The wet race. I said at the start of this season that the new regulations would throw up something unexpected in mixed conditions and here we are. Antonelli in the damp is something else entirely. Reminded me of watching Hakkinen at Spa when the circuit was a different kind of wet every other sector — some drivers find the limit and work within it, some push past it and get away with it, and some find the limit and then politely decline to acknowledge it exists. Antonelli is the third type. At twenty-two. That’s the part that’s going to be a problem for everyone else.

McLaren 2-3. Norris and Piastri on the same podium and neither looking uncomfortable about it. The team orders conversation is coming — it always comes when McLaren have two drivers who could genuinely win. In my day they had Hakkinen and Coulthard and everyone knew the pecking order within about three races. Ron told you and you got on with it. McLaren 2026 are calling it ‘letting them race’. That policy has a shelf life. We’ve all watched it expire.

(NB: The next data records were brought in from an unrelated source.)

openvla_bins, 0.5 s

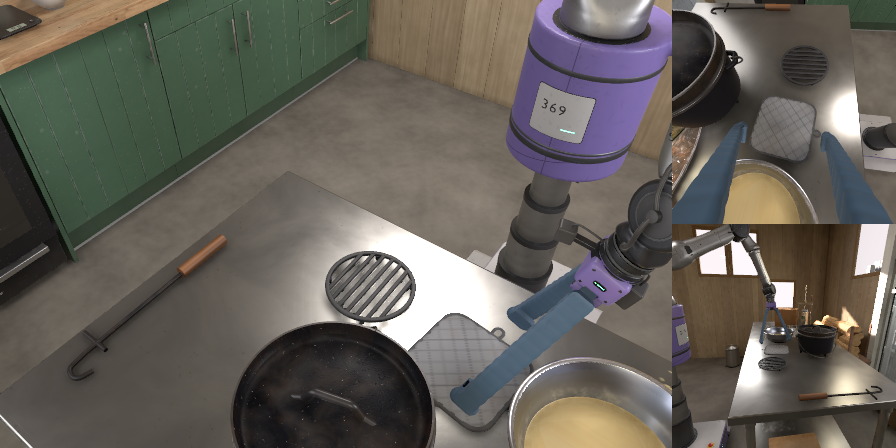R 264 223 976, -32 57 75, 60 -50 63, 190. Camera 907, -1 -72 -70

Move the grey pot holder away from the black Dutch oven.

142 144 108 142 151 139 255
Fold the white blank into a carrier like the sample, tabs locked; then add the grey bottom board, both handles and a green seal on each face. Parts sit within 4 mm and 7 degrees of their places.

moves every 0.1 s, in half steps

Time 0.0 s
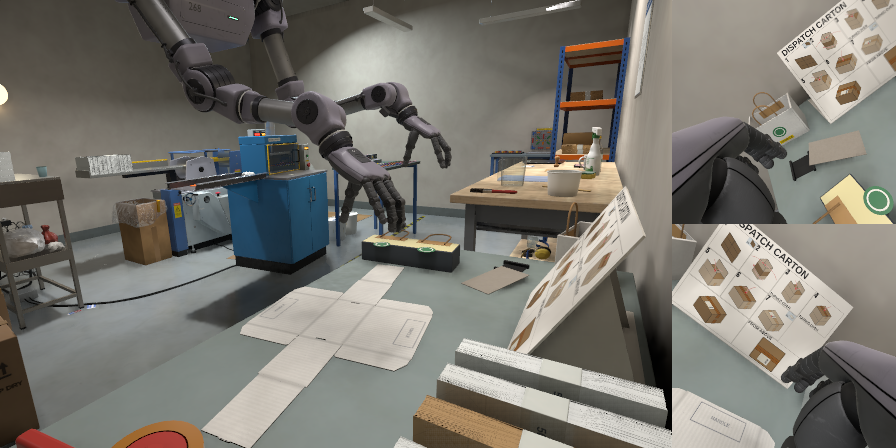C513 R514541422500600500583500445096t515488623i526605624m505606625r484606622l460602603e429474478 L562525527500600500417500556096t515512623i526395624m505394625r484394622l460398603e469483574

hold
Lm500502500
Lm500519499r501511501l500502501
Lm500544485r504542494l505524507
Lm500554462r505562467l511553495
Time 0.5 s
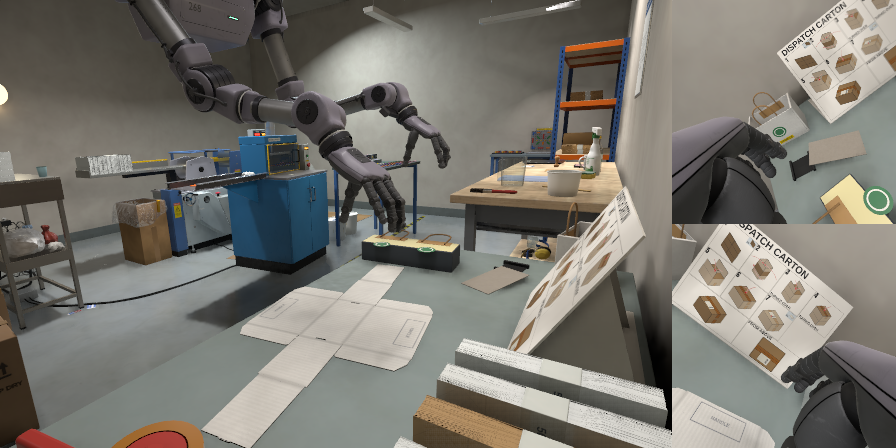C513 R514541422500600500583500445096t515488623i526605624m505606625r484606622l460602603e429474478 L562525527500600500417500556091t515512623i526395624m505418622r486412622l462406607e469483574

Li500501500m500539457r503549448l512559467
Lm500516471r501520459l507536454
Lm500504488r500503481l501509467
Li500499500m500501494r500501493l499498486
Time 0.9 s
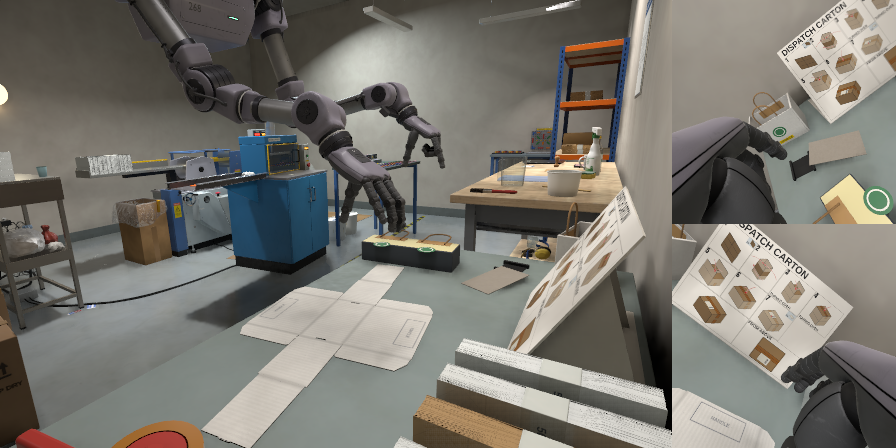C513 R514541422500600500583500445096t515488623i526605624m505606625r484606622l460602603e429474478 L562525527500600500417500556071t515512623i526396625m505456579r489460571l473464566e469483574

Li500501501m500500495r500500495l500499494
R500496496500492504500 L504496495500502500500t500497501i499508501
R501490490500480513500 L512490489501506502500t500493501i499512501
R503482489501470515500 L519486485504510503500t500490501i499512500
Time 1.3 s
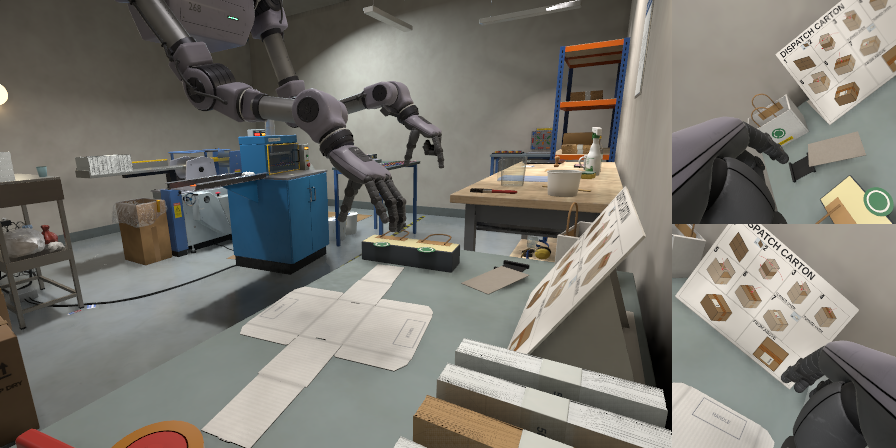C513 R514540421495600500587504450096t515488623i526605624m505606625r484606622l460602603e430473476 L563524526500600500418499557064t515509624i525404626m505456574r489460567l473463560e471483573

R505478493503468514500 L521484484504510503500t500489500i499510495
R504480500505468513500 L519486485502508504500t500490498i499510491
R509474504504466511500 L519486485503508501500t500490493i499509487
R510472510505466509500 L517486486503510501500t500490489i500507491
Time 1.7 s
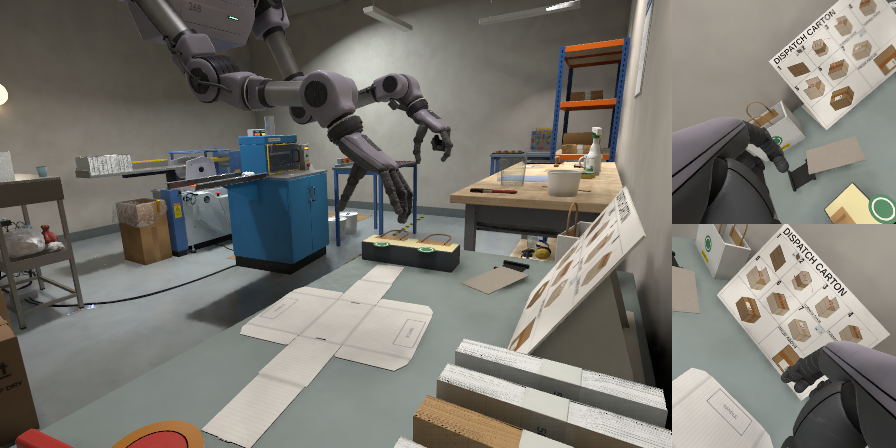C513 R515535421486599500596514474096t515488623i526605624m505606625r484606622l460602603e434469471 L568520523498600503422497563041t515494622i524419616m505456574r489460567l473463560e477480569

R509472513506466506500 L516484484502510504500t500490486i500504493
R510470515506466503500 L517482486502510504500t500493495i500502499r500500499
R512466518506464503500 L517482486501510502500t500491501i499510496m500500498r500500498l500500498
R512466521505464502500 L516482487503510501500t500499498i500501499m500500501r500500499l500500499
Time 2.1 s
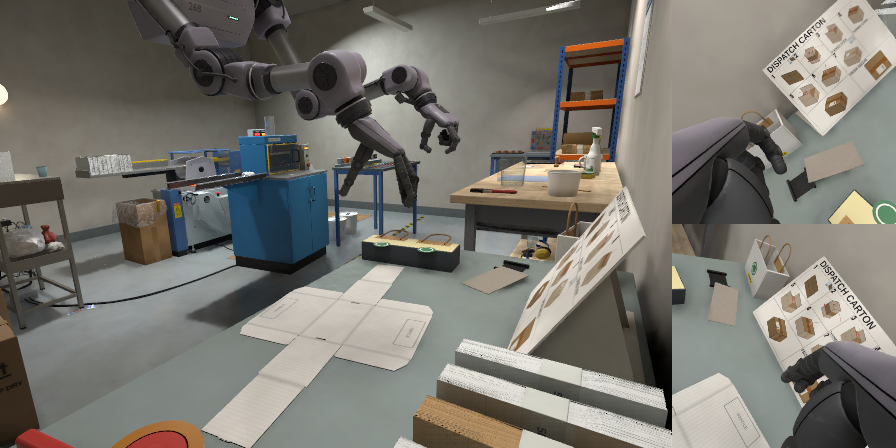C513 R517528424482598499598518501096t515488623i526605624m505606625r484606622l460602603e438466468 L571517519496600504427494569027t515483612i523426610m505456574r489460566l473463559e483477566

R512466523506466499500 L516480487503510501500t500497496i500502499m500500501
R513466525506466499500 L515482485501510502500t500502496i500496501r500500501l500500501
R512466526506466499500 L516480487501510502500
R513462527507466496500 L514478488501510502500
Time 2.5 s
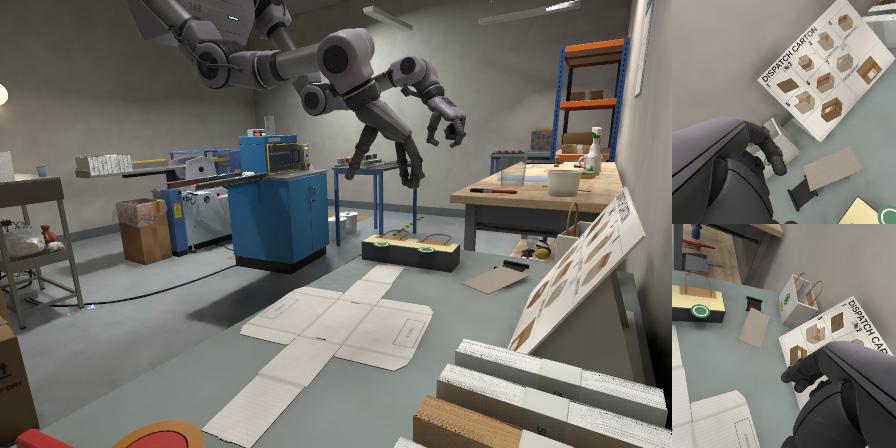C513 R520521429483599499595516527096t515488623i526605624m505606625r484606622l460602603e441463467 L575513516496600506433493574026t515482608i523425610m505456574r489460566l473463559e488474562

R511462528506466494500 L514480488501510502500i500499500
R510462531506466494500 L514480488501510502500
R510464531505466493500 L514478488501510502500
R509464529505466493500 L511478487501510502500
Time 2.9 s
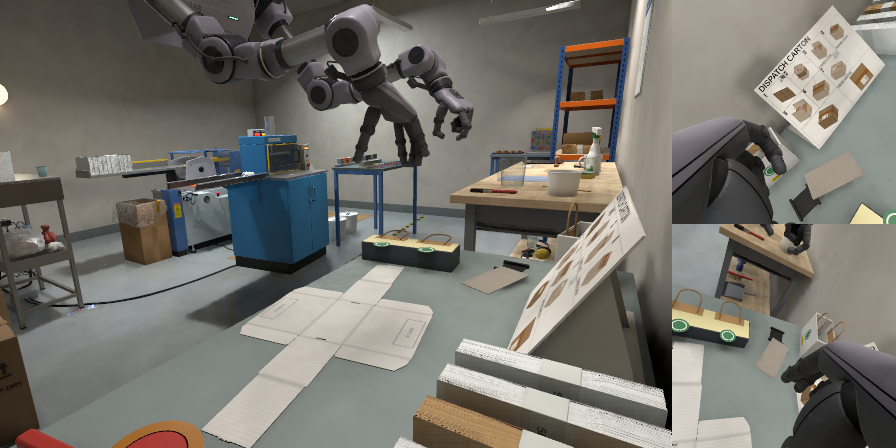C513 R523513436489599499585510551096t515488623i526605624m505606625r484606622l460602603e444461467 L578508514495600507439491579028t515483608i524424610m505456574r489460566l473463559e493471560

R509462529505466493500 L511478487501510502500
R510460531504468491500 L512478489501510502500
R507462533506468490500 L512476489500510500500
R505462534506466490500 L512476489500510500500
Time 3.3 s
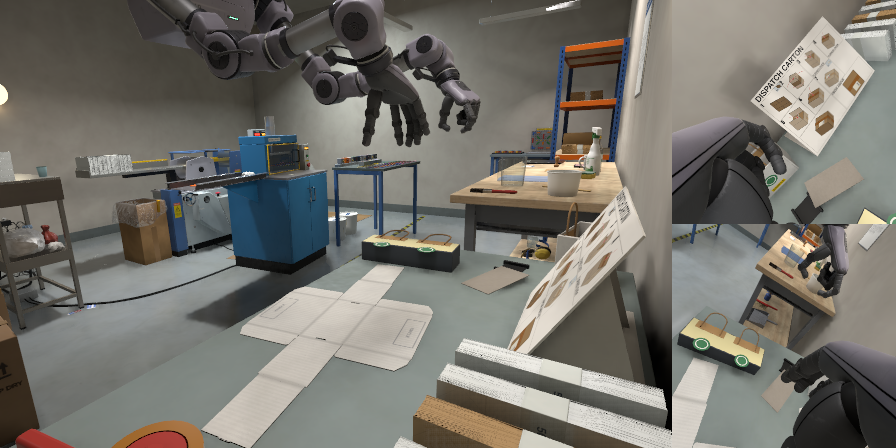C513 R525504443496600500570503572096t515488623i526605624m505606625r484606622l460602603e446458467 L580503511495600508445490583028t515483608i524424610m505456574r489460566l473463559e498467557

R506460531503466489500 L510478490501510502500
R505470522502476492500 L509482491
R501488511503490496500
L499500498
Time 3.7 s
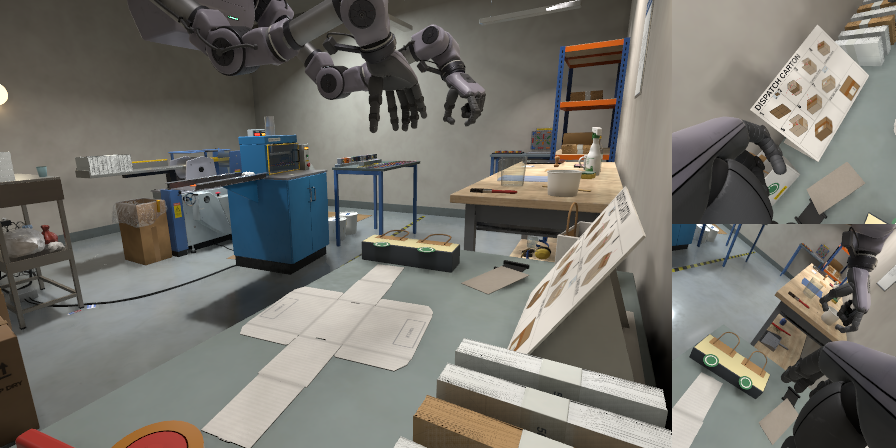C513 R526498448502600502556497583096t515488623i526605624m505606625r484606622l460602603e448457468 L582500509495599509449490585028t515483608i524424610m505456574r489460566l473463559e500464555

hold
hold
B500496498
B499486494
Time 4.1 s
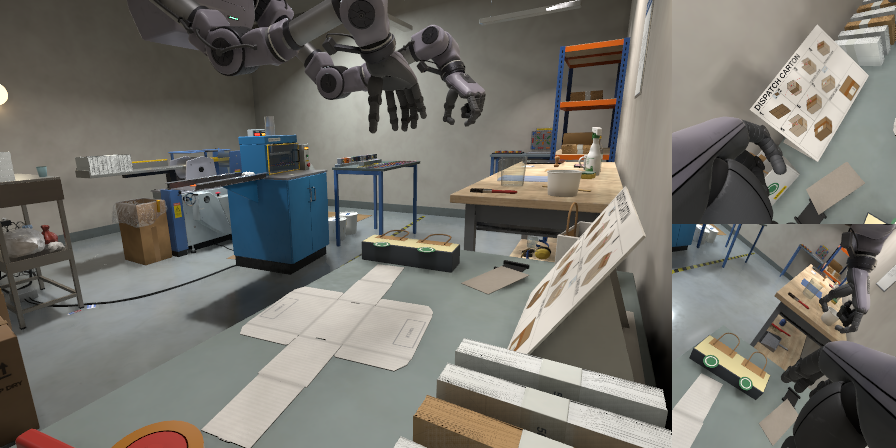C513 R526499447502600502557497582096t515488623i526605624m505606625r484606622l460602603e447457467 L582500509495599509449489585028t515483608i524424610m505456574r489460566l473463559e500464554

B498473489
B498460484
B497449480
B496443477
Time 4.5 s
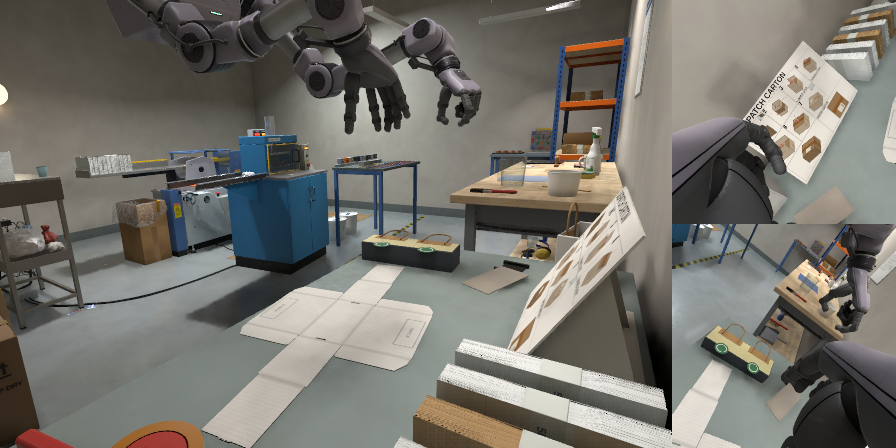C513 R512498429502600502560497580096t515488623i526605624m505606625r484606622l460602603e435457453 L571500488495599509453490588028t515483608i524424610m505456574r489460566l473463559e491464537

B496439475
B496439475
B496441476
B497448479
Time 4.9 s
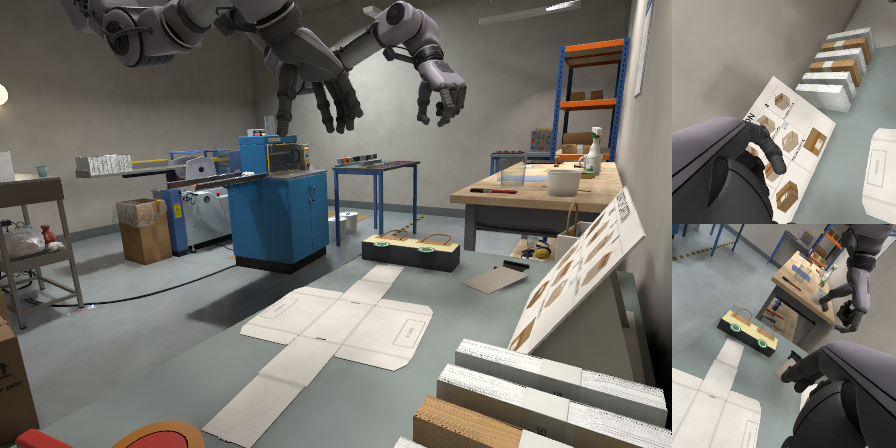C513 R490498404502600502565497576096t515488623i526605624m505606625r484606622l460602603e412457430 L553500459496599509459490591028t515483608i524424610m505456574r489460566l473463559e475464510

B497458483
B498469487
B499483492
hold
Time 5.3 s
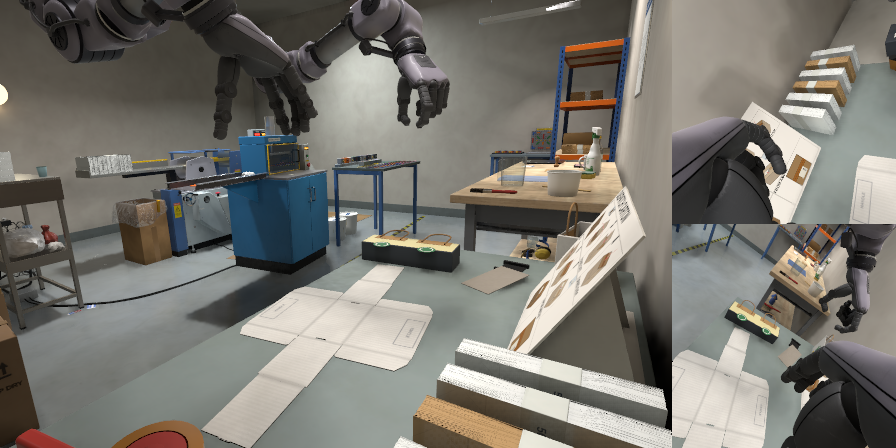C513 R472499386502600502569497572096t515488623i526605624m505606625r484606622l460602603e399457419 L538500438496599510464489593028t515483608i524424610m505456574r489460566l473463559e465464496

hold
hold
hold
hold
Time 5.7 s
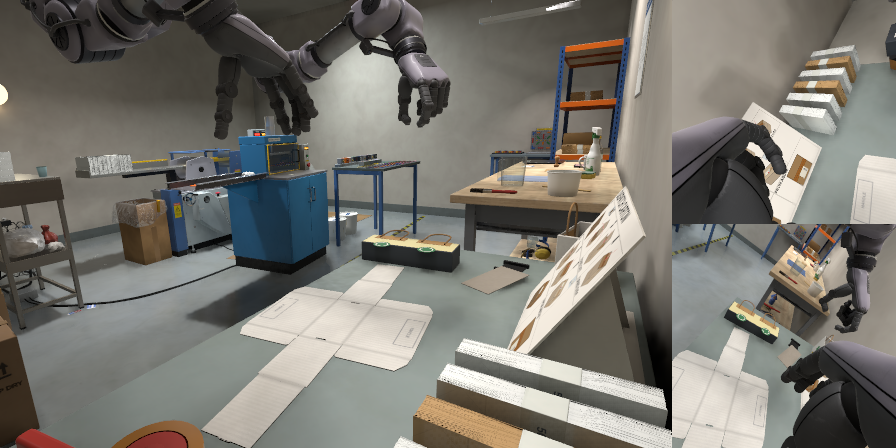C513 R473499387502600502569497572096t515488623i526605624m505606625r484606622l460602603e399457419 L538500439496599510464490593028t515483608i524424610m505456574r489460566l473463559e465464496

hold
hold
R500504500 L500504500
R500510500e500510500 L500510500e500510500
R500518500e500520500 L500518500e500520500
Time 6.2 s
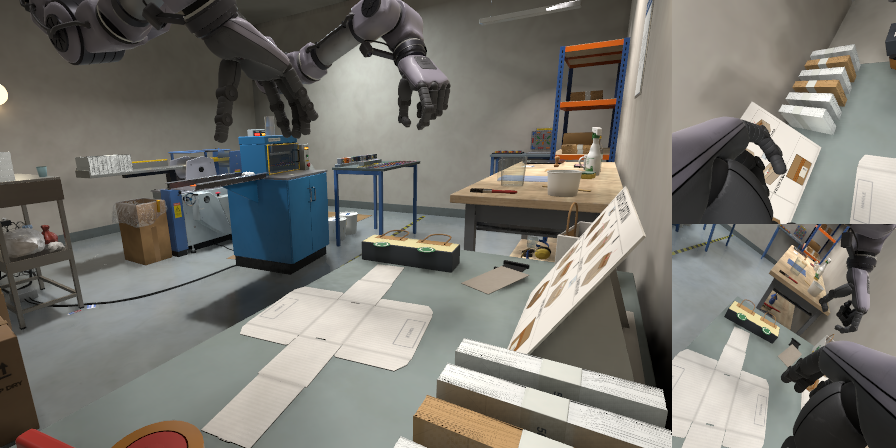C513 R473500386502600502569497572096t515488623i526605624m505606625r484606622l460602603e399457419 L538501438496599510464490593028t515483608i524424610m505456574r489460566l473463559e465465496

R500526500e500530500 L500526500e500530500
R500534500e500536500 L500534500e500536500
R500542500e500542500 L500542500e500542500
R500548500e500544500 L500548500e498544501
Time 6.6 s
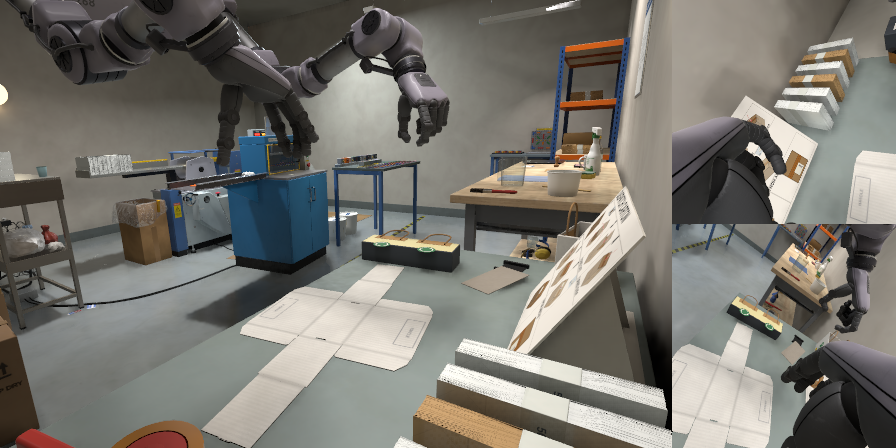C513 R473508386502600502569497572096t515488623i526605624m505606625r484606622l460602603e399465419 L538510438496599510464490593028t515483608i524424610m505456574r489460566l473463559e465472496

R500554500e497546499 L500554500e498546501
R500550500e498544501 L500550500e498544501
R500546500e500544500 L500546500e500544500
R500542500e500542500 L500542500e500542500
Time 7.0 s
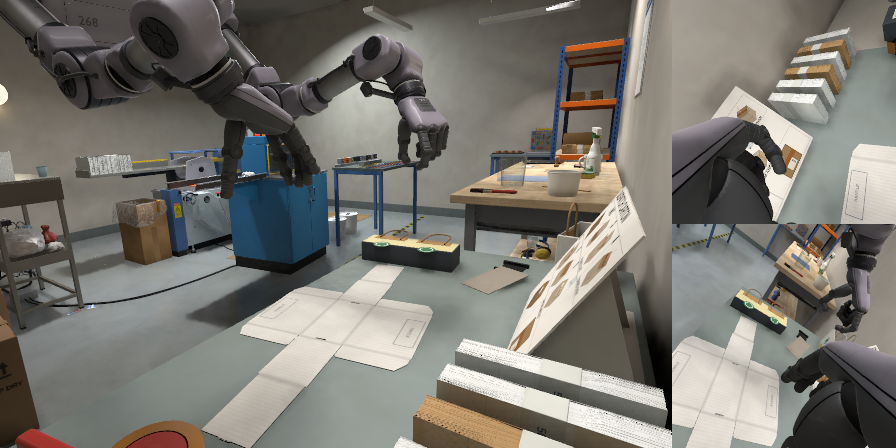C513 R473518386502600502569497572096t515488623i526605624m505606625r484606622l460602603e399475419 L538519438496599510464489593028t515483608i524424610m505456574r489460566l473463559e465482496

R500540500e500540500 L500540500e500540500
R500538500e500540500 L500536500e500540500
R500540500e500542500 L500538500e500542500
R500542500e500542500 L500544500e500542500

Gary — 33 · Three Fantasy F1 leagues

Third consecutive win. My pre-race model showed McLaren as most likely to benefit from damp conditions — 34%, which is higher than Mercedes at 22%. Mercedes won. I’m not questioning the model. I’m questioning the model’s assumptions about Antonelli in specifically damp conditions, which appear to be systematically incorrect. The Leclerc final-lap situation is a 15-point swing on a single corner. I had Leclerc as a value pick in all three leagues. I had a bad day.

Fantasy implications of a McLaren 1-2 at any future race are significant. I have a Norris-Piastri double-up in my main league and I moved to it three rounds ago. Currently fourth overall. The Leclerc failure hurt every manager who had him as a value pick — and there were many of us, because his qualifying form suggested Ferrari had something to offer at Miami. I moved him out two weeks ago. Not because I saw the brake issue coming. Because his consistency data suggested the Ferrari upgrades weren’t performing as advertised. Adjacent win. I’ll take it.

Kat — 30 · Technical journalist

Leclerc’s final lap was a brake-by-wire failure caused by thermal drift in the system — the BBW calibration had been running hot throughout the race and degraded past the compensation threshold. In a wet-dry-wet scenario, the brake-by-wire sensitivity is extremely difficult to manage: the algorithm needs to be sharp in the wet sectors and less aggressive on the dry patches, and the two requirements fight each other all race. Ferrari had been manually overriding it from the pit wall. On the final lap they stopped overriding. You can see exactly where in the telemetry. It’s a very clean story. A very bad one, but clean.

Antonelli’s fastest lap was set on lap 44, when the track was at its most difficult between wet and dry patches — 0.4 seconds faster than anyone else managed at that point in the race. Not in qualifying conditions. In a chaotic mid-race window when most drivers were focused on not crashing. That gap isn’t just about the car. The car is fast, yes. But 0.4 seconds in those conditions is also about a driver who is finding a different level of confidence in the difficult moments. That’s the bit that’s hardest to close.